Now - if you're going to drastically depart from factory, you need to consider FMEA (Failure Mode Effects Analysis). This means putting careful thought into 'if item A fails, what happens?' then item B, C, and so on. As an example - you could combine an EFI fuel pump and EFI ECU on the same fuse - if either one shorts out, the engine shuts off. But the O2 sensor - put that one on a separate circuit: a problem there will at least allow the ECU to have limp-home capability. Ideally, you'd make an excel chart of all your circuits/items and think about it over a month or so, and have other people review it with you (to make sure you haven't overlooked anything).

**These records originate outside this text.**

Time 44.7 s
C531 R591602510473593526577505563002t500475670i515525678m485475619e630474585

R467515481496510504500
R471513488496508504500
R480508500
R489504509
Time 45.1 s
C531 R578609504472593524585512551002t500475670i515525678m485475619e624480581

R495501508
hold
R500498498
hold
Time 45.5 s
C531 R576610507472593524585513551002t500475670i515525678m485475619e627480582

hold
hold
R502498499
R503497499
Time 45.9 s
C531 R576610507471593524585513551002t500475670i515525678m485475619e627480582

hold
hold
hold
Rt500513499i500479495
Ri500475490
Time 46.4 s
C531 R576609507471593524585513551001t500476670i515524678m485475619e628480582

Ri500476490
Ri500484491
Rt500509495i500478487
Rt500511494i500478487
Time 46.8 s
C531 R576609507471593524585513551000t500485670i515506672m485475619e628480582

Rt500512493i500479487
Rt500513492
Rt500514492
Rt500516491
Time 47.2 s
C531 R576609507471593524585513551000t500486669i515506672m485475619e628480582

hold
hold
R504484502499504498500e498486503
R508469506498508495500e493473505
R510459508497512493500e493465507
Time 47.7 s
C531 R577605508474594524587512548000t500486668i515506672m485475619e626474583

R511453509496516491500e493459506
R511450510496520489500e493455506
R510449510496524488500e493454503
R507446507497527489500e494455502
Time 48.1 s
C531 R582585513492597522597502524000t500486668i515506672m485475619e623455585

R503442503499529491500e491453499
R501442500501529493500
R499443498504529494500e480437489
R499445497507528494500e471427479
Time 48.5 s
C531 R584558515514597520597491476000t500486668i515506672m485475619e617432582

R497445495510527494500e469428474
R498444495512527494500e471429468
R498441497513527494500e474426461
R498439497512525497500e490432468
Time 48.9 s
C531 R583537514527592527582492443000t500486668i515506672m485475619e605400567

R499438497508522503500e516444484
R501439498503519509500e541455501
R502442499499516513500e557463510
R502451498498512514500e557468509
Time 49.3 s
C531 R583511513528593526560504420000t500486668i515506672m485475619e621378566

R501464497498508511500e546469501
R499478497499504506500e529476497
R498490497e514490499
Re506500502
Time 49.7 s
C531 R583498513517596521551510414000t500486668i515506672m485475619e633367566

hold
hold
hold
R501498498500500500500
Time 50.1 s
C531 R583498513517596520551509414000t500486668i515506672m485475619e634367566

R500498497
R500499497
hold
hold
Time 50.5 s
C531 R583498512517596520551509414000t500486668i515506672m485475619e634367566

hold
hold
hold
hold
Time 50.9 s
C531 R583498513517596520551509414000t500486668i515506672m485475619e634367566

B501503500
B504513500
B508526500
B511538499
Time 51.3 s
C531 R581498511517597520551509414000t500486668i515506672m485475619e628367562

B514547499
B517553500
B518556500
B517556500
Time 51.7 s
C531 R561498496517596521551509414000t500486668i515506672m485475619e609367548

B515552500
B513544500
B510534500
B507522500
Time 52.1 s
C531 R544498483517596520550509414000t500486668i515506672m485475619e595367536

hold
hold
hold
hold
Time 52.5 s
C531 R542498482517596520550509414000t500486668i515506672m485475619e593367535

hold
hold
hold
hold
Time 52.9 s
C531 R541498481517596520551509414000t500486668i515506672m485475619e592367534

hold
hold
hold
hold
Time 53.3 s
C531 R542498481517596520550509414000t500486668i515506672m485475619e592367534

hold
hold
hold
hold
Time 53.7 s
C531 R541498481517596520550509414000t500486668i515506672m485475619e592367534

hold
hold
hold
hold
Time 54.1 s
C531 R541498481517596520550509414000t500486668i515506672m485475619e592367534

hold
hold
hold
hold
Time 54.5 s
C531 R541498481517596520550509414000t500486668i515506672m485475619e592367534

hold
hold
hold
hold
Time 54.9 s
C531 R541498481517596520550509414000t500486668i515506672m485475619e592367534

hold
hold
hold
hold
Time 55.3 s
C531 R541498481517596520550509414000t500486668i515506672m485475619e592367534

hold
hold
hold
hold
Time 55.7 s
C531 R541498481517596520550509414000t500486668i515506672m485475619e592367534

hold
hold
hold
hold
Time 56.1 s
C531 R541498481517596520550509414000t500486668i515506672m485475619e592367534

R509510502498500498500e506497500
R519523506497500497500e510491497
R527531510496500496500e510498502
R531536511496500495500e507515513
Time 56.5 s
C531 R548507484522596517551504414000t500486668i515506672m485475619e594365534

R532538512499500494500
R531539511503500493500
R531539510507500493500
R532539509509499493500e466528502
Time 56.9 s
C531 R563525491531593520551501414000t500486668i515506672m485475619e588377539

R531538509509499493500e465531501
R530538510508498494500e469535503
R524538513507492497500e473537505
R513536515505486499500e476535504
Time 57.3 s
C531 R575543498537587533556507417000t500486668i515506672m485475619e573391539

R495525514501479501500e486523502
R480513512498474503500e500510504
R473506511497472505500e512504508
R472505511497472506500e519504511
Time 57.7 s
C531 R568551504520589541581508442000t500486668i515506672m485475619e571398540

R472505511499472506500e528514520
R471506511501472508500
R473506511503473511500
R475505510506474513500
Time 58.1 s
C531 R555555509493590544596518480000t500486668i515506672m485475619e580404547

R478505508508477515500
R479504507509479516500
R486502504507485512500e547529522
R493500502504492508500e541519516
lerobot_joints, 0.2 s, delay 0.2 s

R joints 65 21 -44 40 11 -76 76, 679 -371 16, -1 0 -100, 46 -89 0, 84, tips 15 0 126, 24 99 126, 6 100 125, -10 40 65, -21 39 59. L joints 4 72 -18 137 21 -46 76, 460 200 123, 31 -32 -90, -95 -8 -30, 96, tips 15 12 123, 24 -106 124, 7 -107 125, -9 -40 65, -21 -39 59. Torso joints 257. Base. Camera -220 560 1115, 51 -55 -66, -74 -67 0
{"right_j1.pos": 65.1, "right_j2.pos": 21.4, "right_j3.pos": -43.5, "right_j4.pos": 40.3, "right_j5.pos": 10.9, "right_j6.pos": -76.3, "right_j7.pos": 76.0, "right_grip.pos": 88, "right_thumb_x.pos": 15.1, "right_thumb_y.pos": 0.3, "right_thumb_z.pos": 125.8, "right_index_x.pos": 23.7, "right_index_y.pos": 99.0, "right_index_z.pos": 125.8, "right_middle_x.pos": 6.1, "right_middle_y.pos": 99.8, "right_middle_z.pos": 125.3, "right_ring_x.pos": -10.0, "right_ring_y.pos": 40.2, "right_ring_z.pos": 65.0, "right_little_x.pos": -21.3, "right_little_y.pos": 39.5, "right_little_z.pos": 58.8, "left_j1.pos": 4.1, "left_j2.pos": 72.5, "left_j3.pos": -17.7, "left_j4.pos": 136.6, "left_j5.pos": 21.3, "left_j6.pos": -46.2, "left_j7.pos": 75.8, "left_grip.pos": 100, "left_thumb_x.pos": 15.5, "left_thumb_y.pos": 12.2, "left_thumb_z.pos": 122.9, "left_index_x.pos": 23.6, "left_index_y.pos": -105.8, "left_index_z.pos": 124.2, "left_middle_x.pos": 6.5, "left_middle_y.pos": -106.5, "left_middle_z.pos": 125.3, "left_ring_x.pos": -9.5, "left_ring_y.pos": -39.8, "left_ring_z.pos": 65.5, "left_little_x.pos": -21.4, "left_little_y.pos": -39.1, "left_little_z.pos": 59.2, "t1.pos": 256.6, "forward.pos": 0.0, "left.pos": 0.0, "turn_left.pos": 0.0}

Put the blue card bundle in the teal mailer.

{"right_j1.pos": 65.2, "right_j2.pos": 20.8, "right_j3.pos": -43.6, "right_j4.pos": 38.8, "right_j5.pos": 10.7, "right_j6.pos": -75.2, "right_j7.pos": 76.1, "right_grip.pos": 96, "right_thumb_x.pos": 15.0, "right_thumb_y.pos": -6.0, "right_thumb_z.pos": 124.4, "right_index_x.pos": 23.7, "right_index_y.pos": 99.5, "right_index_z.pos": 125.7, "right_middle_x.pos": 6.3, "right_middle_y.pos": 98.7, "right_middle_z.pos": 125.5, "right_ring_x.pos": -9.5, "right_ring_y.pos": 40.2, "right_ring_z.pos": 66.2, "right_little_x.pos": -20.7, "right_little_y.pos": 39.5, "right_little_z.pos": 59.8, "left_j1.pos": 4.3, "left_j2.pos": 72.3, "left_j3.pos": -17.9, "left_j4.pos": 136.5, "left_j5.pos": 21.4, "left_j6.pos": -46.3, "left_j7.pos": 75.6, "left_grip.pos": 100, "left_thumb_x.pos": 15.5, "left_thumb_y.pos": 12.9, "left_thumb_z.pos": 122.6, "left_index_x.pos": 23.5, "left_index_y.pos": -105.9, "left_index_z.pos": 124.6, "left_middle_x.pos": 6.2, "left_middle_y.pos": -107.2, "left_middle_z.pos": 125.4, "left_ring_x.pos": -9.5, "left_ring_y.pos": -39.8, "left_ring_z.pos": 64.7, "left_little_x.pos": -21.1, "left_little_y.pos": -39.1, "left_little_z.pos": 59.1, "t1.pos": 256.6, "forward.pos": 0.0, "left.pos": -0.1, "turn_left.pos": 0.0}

I am in the beginning stages of re-configuring a car to use a relay box to run my MSD, timing module, fog lights, cooling fan, interior lighting, USB charger, aftermarket radio, future EFI option, etc. I've collected the fuseblock, terminal strips, enclosure for the relays, multi-conductor cable, etc, and have figured out the general placement and layout. I've started an FEMA chart but it is incomplete***.

** An example of bad FMEA - when the door locks short out on an '80 Diplomat it blows the fuse. Brake lights are on the same fuse. When I was a young lad I drove around for several months not caring that the PDL quit (inconvenience), totally oblivious that my brake lights were also inoperative (unsafe).

***I spend 8 years designing add-on electrical systems for utility trucks. Although I am experienced at that, rewiring the backbone of a car is a different animal, so I need to put more thought into whatever I create, I want it to be error/trouble-free.